Rejim muhaliflerine yakınlığıyla bilinen İranwire haber sitesine konuşan Beni Sadr, "İran makamları tarafından, ABD Başkanı Trump'a, 'Hamaney hasta, ölümü yaklaştı. Eğer ABD tarafından İran'a baskı olmazsa itidal yanlıları iktidarda kalabilir. Böylece Irak'taki Ayetullah Sistani'yi Hamaney'in yerine getirebilmek mümkün olacaktır' şeklinde bir mektup gönderildi" dedi.
İran'a uygulanacak yaptırımlarla ilgili ABD Kongresi'ndeki oylamanın İran seçimlerinden sonraya ertelenmesinin bu bilgiyi doğruladığını öne süren Beni Sadr, "Böyle bir mesaj Humeyni'nin hayatının son günlerinde Ronald Reagan'a da gönderilmişti" diye konuştu.
Beni Sadr, Hamaney'den sonraki muhtemel isimlerle ilgili soruyu şöyle cevaplandırdı:
"Anayasa'nın tarifine uyan birkaç kişiden fazla yok. Biri, Hamaney'in oğlu Mücteba. Diğerleri, İbrahim Reisi ve Yargı Erki Başkanı Sadık Laricani'dir. Laricani'nin hakkında bugünlerde yolsuzluk iddiaları var. Bu nedenle onun olması mümkün gözükmüyor. Bir de Ayetullah Mahmud Şahrudi. O da Uzmanlar Meclisi Başkanlık seçimlerinde oy alamadı. Devrim Muhafızlarının onunla arası iyi değil. Fakat benim asıl ümidim, Velayeti Fakih düşüncesinin teorik olarak ölmüş olmasıdır. Pratik olarak da öldü. Çünkü artık kimse inanmıyor. Sadece şiddeti meşrulaştırmak için bir vesile olarak kaldı. Kullanıldığı tek alan bu."
Beni Sadr, İran'da 19 Mayıs'ta düzenlenecek Cumhurbaşkanlığı seçimlerinde muhafazakar kesimin adayı olarak öne çıkan eski Başsavcı İbrahim Reisi için "idam hükmü verme makinesi" nitelemesi yaptı.

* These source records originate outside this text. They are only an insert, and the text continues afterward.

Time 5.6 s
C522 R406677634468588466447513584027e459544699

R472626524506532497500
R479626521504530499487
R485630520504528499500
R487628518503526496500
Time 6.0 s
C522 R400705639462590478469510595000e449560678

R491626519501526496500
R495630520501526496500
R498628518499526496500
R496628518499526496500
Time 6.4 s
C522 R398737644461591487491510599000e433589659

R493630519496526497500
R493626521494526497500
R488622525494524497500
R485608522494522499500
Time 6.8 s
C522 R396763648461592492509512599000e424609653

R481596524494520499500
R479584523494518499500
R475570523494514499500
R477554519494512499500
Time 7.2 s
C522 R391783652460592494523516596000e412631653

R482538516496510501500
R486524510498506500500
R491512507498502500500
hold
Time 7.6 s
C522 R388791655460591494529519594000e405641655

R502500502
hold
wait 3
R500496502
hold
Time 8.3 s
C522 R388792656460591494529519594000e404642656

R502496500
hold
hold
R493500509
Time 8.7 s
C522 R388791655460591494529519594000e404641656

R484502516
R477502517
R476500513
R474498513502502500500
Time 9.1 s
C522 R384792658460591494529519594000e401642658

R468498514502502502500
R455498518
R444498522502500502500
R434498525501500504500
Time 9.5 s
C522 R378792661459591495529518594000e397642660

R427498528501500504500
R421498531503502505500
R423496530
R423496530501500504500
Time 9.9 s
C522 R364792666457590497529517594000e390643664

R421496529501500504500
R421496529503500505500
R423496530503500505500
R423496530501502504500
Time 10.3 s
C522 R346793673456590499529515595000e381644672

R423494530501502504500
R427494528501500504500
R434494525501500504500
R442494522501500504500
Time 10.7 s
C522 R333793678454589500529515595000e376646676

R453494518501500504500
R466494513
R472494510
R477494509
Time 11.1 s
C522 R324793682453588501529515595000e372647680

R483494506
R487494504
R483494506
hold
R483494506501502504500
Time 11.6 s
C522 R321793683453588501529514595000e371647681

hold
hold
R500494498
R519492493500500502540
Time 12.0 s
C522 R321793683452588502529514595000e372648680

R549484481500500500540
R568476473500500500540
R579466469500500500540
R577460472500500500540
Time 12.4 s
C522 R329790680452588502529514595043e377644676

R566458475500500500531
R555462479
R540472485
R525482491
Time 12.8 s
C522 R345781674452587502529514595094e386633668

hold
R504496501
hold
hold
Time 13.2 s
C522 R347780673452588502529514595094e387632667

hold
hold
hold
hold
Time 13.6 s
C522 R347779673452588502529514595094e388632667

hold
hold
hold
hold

Devrim Muhafızlarının, Reisi'yi ülkenin lideri yapmak için bir yıldır çalıştığını ileri süren Beni Sadr, "Reisi, 1988 yılı idamlarında (Tudeh Partisi'ne mensup binlerce muhalif hakkında verilen idam kararları) etkisi olan kişidir. Lider olmadan bu kadar şiddet uyguladı. Bir de lider olursa neler yapar siz düşünün" değerlendirmesinde bulundu.
İran'ın devrim sonrası ilk Cumhurbaşkanı Beni Sadr, İran Devrim Lideri Ayetullah Humeyni hakkında da ilginç açıklamalarda bulundu.
Humeyni'nin Fransa'da sürgündeyken verdiği sözler ile İran'a döndüğündeki uygulamalarının birbirini tutmadığını söyleyen Beni Sadr, şunları kaydetti:
"Biz Fransa'nın Neauphe-le-Chateau şehrinde Humeyni'ye 20 madde sunduk. Genel af dışında 19'unu kabul etti ve dünyaya duyurdu. Fakat İran'a döndüğümüz andan itibaren bu maddeleri dikkate almadığının sinyallerini verdi. Beheşti Zehra'daki açıklamaları buna işaretti. Kendisi Şer'i Velayet'e sahip olması kaydıyla, geçici hükümetin başına Mehdi Bazergan'ı atadı. Daha açık örneği, taraftarlarını sokaklara döktü, tesettürü düzgün olmayan bayanlara eziyet ettiler. Kum kentine gittim, kendisiyle konuştum. Ona, 'Siz, Neauphe-le-Chateau'da kadınların tesettür özgürlüğü olacağını söylemiştiniz.' dedim. O, 'Fransa'da yaptığım konuşmalarda hiç söz vermedim. Eğer gerekirse o konuşmalarımın tersini uygularım' dedi."